在FU Physik地下一樓的穿堂裡,有面白牆,上面貼了些影印下來的黑白圖片。不知是誰弄上去的,但在慘淡無光的實驗室之外,那是唯一不那麼冰冷的東西。它們總是迎著匆匆而過、陷在無底深淵的研究生,投以沒有回音的冷諷。
這堵牆,是我在物理系其一比較熟悉的地方。說來慚愧,雖然我名義上是這裡的學生,但實際涉足的地方只有吳小彬的辦公室、實驗室,和哺乳室而已。我跟小寶總是最佳的探望團,在那些事情作不完的週末,會到實驗室前,等爸爸忙完再一起離開。而這些牆上的照片,變成無垠流動時光中的消遣,默默地,不管是在豔陽普照或是寒風料峭的假日。

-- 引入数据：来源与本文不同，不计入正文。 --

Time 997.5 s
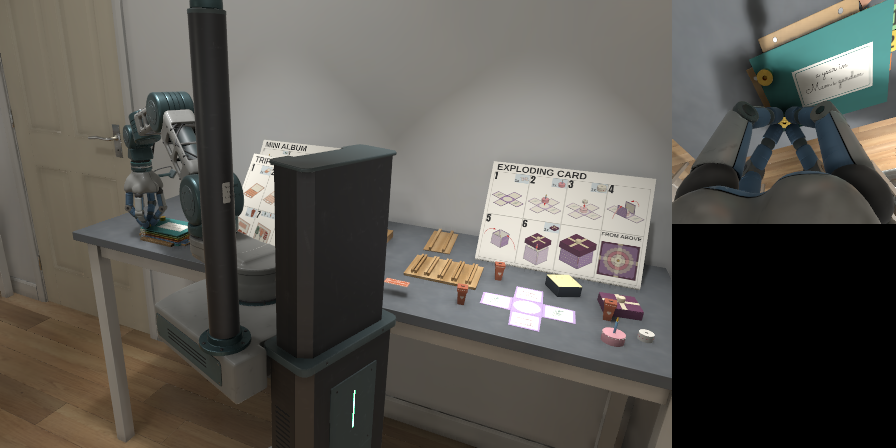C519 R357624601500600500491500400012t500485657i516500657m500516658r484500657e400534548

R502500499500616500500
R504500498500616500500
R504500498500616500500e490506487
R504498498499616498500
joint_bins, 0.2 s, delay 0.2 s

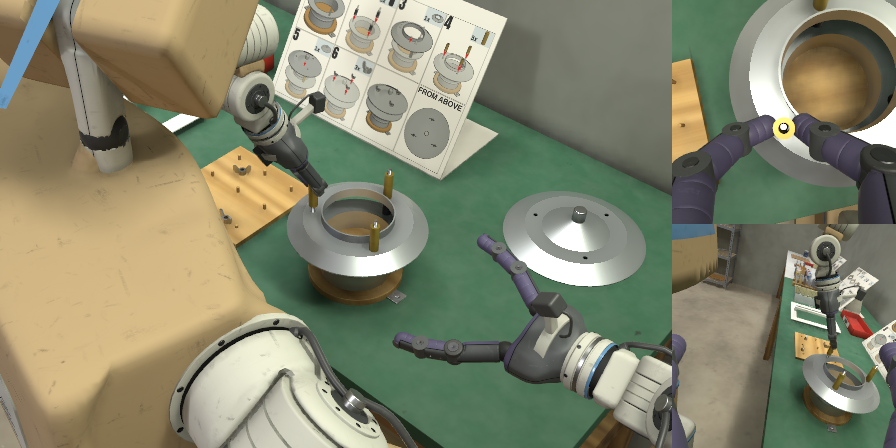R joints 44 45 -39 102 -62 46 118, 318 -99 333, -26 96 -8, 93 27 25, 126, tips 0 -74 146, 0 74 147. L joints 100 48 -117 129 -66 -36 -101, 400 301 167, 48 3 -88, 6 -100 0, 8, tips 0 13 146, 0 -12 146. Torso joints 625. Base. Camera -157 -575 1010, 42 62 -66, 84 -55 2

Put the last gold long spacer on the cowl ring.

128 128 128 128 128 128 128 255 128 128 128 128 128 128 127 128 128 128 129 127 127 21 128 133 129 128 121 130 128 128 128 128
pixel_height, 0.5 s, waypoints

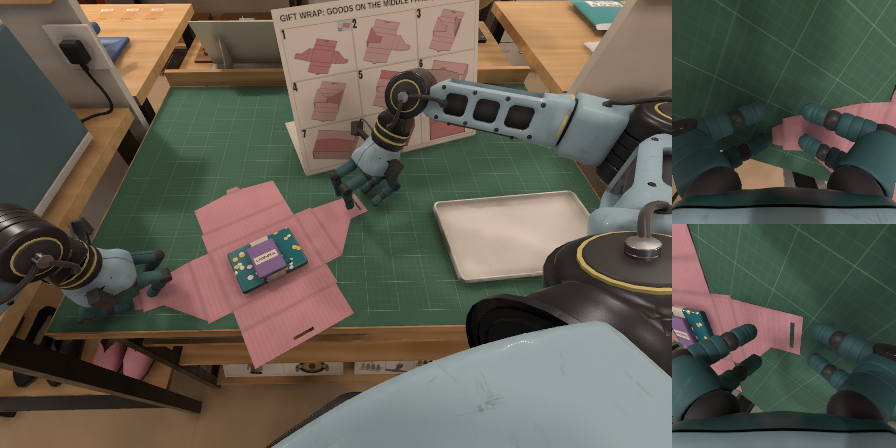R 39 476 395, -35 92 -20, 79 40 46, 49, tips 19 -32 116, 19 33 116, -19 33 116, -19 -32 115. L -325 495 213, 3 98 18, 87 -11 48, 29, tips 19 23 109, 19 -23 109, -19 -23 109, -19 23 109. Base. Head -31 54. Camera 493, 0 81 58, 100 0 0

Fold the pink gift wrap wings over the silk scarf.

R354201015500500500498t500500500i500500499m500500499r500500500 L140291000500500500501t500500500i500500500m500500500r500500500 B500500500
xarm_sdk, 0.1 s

做實驗的日子,我再熟悉不過。那冰冷的空腔、單調的馬達運轉聲、以及異常遙遠的原子尺度,很難分辨誰是真實。尤其是在超高真空下的工作環境,空腔內外是兩個截然不同的世界,隔著厚重的金屬殼與玻璃蓋,你能想像在眼前的樣品長得如何嗎?至少我不能。所謂的物理定律也有呆板的時候,把人架在儀器前,那裡轉一下、這裡調一下,量些電壓訊號、看著電流圖層,而要弄清事情本身的故事時,已經是好久以後了。

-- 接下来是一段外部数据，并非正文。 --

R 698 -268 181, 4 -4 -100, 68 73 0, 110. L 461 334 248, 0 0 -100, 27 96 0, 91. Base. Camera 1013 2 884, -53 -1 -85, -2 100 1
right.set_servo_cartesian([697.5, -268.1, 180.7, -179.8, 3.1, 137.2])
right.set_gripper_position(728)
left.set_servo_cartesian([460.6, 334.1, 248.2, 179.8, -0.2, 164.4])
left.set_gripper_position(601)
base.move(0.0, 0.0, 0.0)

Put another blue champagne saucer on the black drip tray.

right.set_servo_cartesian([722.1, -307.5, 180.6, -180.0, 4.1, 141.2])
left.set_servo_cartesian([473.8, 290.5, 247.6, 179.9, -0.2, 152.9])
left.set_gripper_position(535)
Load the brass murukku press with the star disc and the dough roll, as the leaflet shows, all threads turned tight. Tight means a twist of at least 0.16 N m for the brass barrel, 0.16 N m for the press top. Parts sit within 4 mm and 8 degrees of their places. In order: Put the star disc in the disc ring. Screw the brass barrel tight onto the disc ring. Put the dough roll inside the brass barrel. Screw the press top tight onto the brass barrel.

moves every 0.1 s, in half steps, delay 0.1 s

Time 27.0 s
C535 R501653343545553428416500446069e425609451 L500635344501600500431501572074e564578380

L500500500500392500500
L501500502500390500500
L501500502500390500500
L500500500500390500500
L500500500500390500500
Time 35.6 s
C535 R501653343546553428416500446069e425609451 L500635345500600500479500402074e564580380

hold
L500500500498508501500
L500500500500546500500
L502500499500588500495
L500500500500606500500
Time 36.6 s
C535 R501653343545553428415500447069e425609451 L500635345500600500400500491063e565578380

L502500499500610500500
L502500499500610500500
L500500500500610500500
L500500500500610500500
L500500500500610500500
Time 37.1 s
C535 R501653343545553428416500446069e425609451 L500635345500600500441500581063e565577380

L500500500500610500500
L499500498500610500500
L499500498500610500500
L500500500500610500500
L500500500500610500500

然而,即便我知箇中甘苦,偶爾還是不免抱怨。就像實驗做久了,儀器也會跳針待修。我們一直在牆頭這端與那端徘徊,在現實與夢境中拉扯。這就是我們關於物理的人生。很無奈的,小寶也在出生不久後加入我們;記得她在兩個月大時,就被爸爸背著做實驗,在她潛意識裡絕對藏著實驗室獨特的氛圍。

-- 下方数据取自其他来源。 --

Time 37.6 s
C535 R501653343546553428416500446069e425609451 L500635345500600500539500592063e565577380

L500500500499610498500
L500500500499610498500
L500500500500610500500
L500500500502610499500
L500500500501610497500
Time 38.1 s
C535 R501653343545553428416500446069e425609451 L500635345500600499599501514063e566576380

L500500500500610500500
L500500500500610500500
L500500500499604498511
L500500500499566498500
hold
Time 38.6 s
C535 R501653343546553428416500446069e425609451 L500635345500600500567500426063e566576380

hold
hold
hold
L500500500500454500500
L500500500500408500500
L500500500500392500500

著手算物理題目有一段時間,也常常在思索怎樣突破理論與現實的藩籬。能不能解決回答問題同時,想想生活上的類似案例?因為沒有在高中實習,所有對高中物理的想像都基於以前自己的課堂學習經驗。有種很深的感觸:我的學習都集中在知識累積,而大部分成果都放在學校裡,離開學校後變成什麼都忘記、什麼都不懂了!如果我的經驗代表某種普遍性,那只能為那些浪費掉的青春時光感到惋惜。之前看過一個MIT教授 Walter Lewin的上課錄影,他提到:如果大部分的學生以後都會忘記以前上過的大學普物內容,那他希望他的學生在很多很多年後,還能記得一些課堂上的東西。而他的方法就是透過淺而明瞭的講解,與讓人振奮的實例演示達成。他的演講,讓我不再為自己的健忘感到困窘,而轉為思考未來課堂的進行方針。認真看來,我們對於學術與日常生活的鴻溝,從中學就開始建立,我們看待考卷與現實是兩件事,也習慣於這種荒謬的脫節。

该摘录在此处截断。